When This Saved My Bacon

I had an application that would randomly fail ELB health checks. Every few days, an instance would get terminated and I’d have no idea why. After I set up Lifecycle Hooks, I could actually download the logs afterward and see the real error messages. Previously, they were just gone.

What You Need

The setup uses a few AWS services together:

  1. Auto Scaling Group (you probably already have this)
  2. IAM Role for the EC2 instance
  3. EventBridge Rule (AWS renamed CloudWatch Events, in case you were confused)
  4. Lambda Function
  5. IAM Role for Lambda
  6. SSM Document
  7. Run Command via Systems Manager
  8. Optional: SNS for notifications
  9. Optional: Load Balancer (if you’re not already using one)

It’s simpler than it looks at first. Most of these you might already have.

How It Works

Here’s the flow:

  1. Instance fails health check and gets marked unhealthy
  2. ASG initiates termination but pauses thanks to the Lifecycle Hook
  3. EventBridge catches the termination event
  4. EventBridge triggers a Lambda function
  5. Lambda runs a script on the instance via SSM Run Command
  6. The script tars up the logs and uploads to S3
  7. Script sends optional SNS notification
  8. Script calls CompleteLifecycleAction to tell ASG to finish termination

The Lambda function is written in Python using boto3. It checks if the SSM document exists, sends the command to the instance, then monitors the command status. If something fails, it still completes the lifecycle action so you’re not stuck with orphaned instances.

Setting Up the IAM Role for EC2

You’ll need a role that allows the instance to:

  • Call autoscaling:CompleteLifecycleAction
  • Publish to SNS (if using notifications)
  • Upload to S3
{
 "Version": "2012-10-17",
 "Statement": [
   {
     "Action": [
       "autoscaling:CompleteLifecycleAction",
       "sns:Publish",
       "s3:*"
     ],
     "Effect": "Allow",
     "Resource": "*"
   }
 ]
}

Also attach AmazonEC2RoleforSSM so the instance works with Systems Manager.

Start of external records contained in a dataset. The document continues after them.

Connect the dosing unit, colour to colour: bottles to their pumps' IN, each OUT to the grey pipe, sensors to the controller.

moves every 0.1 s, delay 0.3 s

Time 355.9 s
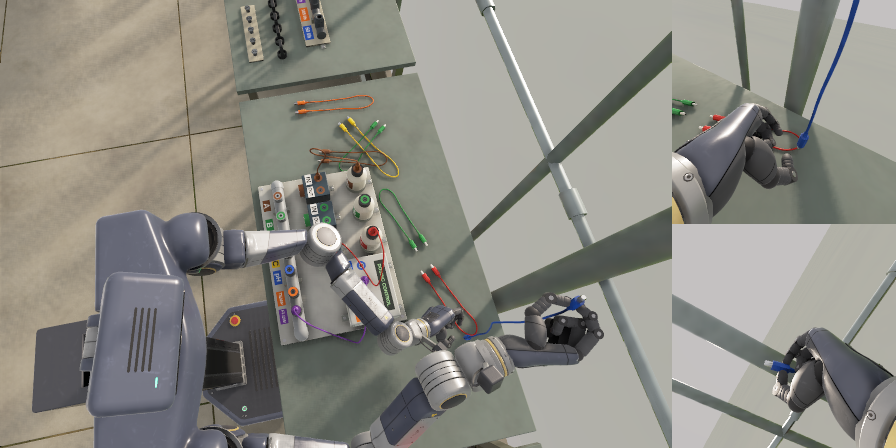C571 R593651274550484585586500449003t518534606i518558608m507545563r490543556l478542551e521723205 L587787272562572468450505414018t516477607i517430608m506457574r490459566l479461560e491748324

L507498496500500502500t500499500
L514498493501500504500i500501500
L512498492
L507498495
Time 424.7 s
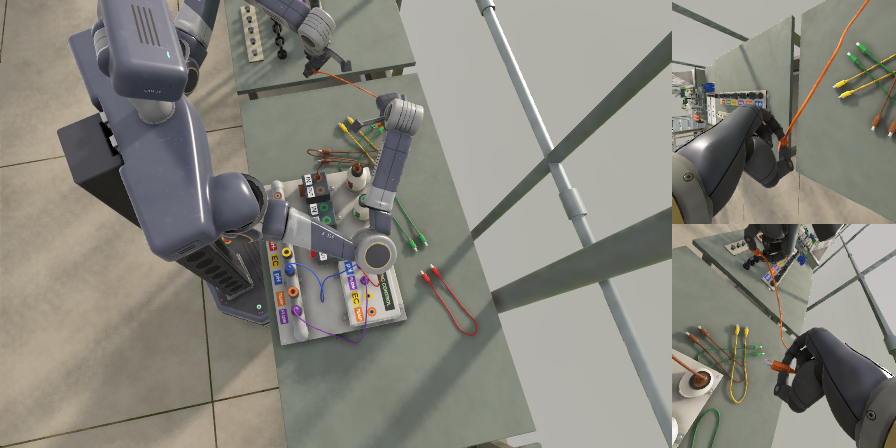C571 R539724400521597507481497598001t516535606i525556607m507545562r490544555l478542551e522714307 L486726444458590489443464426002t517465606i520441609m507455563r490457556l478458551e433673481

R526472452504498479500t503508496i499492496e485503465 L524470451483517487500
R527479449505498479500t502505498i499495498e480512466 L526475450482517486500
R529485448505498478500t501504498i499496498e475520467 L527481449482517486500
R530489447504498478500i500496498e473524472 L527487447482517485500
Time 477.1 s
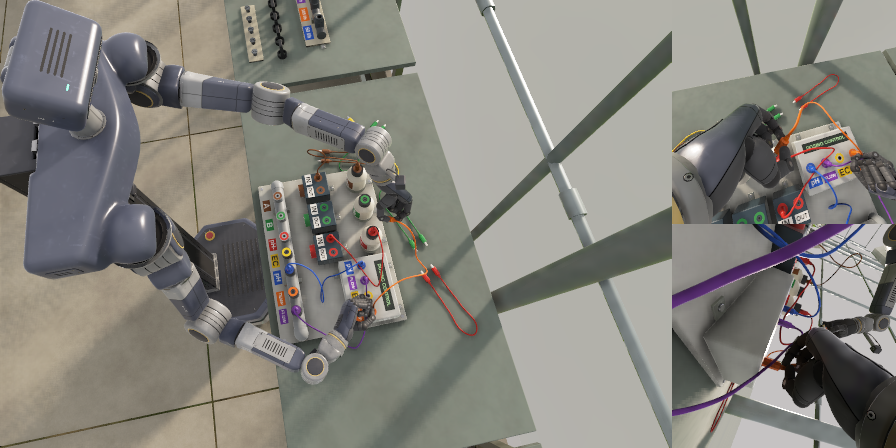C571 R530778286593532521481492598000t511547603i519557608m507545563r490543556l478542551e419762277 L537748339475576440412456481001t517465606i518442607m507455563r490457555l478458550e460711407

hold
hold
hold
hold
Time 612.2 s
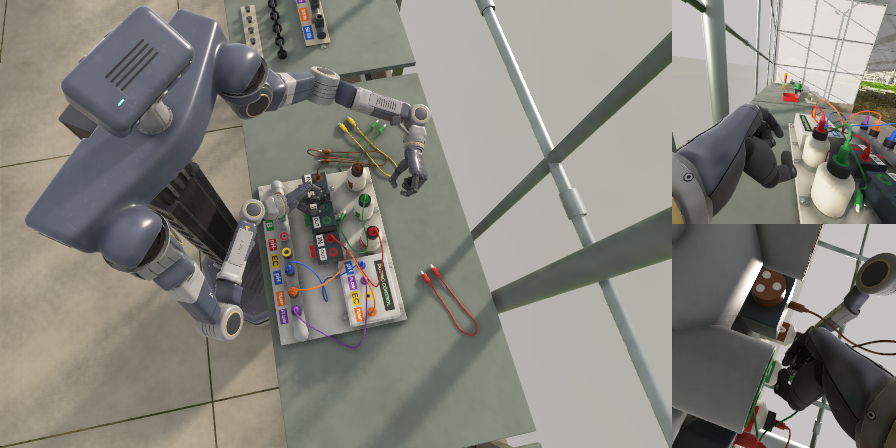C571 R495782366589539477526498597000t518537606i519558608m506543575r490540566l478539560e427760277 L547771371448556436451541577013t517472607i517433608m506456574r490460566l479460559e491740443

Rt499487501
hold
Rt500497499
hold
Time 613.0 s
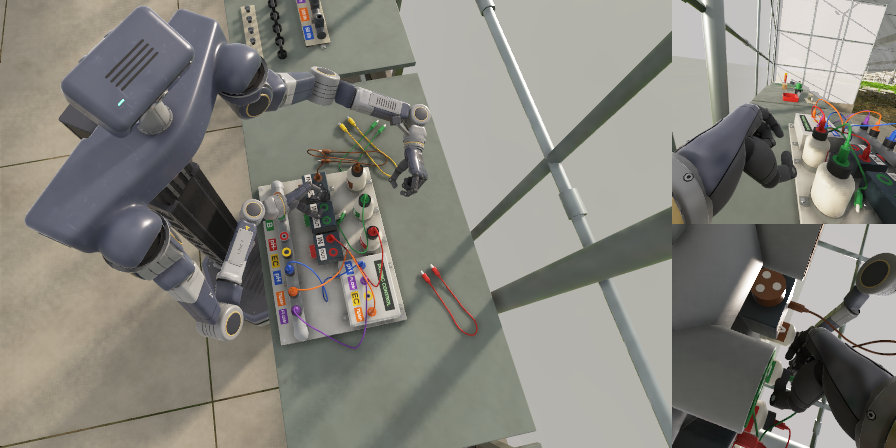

And make sure the instance can write to your S3 bucket—don’t forget this or your logs won’t go anywhere.

Setting Up the Lambda Role

Create a role for Lambda with these policies:

  • AWSLambdaBasicExecutionRole
  • AmazonSSMFullAccess

If you’re using SNS notifications, add an inline policy allowing sns:Publish.

Creating the Lifecycle Hook

In the AWS Console, find your Auto Scaling Group and go to the “Instance Management” tab. Click “Create lifecycle hook.”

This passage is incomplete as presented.